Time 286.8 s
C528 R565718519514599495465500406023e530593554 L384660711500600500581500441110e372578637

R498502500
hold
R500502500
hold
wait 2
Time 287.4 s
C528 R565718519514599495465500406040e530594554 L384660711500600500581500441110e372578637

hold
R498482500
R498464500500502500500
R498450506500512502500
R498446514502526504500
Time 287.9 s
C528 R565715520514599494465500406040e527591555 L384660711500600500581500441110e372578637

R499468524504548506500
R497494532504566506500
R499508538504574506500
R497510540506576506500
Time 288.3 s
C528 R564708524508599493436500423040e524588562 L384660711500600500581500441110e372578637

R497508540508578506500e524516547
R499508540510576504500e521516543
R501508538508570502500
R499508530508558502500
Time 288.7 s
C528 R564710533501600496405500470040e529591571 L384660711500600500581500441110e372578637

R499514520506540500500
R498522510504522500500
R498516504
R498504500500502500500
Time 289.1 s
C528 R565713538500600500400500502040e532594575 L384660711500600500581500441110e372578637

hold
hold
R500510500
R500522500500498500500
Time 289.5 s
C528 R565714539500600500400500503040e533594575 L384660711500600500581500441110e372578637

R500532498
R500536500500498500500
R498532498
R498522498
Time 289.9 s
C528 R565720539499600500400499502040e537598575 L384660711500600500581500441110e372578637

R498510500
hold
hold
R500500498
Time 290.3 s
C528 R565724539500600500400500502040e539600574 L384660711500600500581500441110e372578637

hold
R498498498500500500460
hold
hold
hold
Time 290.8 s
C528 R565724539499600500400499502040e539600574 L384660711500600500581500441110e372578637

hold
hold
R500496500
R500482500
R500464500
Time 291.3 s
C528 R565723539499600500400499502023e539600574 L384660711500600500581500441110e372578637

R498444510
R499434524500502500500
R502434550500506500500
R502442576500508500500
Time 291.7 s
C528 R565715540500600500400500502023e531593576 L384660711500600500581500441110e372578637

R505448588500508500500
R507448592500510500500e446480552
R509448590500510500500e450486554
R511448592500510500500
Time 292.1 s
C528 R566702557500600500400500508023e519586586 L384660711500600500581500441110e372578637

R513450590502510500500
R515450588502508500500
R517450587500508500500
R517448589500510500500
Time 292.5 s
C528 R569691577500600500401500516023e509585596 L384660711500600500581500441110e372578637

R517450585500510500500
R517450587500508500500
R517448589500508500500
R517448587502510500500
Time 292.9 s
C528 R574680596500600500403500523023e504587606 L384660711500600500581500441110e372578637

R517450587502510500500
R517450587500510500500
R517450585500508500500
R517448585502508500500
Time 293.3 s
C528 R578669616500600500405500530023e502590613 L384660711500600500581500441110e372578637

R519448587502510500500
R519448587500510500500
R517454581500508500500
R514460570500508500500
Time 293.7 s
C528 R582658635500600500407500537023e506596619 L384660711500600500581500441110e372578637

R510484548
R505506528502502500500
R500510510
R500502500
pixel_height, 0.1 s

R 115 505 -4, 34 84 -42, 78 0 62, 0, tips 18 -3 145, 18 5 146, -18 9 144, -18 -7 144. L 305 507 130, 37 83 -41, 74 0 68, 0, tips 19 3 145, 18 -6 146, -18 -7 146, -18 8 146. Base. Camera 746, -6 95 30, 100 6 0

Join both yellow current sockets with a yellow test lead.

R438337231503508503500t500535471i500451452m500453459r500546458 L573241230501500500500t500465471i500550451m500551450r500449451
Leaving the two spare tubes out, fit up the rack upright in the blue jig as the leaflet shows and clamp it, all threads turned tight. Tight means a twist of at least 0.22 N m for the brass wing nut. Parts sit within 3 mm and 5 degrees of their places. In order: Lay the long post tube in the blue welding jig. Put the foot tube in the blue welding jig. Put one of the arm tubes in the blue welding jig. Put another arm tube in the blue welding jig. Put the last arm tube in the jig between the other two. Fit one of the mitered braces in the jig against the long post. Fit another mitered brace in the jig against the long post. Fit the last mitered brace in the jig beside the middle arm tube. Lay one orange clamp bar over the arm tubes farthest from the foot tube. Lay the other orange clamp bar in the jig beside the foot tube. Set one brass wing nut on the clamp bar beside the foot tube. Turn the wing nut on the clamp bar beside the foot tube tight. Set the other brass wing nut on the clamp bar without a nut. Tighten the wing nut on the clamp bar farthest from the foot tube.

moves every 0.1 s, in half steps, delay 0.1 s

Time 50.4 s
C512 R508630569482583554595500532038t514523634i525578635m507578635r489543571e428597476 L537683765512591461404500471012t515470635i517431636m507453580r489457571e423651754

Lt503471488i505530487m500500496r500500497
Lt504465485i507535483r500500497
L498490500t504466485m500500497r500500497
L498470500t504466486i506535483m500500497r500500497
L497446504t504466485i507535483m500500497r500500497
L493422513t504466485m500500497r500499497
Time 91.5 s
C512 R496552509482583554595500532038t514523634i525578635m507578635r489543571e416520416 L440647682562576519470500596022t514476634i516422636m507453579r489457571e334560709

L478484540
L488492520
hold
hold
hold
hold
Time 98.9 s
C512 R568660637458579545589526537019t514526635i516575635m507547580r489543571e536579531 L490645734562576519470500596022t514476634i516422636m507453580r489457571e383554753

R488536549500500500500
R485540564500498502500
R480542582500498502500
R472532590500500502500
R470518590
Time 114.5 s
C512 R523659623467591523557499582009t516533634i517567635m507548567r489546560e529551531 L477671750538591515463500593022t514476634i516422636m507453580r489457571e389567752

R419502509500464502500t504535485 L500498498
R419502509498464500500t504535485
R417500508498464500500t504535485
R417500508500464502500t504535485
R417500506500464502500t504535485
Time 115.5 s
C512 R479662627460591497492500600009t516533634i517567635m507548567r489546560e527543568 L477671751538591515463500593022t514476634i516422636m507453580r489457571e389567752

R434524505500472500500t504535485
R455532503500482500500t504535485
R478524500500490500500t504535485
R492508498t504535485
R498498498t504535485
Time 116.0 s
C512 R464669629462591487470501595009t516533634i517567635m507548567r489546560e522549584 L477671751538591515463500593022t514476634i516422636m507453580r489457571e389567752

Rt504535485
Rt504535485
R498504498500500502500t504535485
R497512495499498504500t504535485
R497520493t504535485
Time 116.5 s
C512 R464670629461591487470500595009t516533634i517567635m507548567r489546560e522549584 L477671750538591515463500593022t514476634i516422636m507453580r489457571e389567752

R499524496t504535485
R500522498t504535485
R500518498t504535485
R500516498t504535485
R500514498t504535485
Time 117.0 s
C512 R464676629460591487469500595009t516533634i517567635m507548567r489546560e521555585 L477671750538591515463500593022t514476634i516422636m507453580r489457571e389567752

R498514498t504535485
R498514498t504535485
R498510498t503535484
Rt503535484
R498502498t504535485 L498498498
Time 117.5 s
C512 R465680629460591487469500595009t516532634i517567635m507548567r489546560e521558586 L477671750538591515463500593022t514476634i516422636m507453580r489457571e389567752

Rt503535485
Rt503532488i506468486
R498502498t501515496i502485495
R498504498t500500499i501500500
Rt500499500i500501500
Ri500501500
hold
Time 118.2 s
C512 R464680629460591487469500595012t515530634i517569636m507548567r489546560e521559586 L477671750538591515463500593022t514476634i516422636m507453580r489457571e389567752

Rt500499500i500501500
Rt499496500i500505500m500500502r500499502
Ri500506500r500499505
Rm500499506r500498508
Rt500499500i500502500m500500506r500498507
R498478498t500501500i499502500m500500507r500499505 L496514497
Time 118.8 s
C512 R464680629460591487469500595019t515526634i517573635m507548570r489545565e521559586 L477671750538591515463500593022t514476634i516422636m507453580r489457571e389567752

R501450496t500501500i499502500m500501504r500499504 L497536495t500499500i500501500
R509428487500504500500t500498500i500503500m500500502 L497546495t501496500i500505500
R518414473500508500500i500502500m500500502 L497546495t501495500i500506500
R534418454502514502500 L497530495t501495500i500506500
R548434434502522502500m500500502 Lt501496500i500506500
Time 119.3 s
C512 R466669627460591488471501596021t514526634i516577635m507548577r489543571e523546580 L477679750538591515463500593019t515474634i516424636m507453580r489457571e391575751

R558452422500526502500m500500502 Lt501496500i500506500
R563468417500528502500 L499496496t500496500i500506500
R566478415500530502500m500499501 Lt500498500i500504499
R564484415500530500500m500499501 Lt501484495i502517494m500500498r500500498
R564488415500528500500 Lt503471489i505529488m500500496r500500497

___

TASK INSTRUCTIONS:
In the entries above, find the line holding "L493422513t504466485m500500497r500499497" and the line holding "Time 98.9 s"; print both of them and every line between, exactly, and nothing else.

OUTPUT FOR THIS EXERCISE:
L493422513t504466485m500500497r500499497
Time 91.5 s
C512 R496552509482583554595500532038t514523634i525578635m507578635r489543571e416520416 L440647682562576519470500596022t514476634i516422636m507453579r489457571e334560709

L478484540
L488492520
hold
hold
hold
hold
Time 98.9 s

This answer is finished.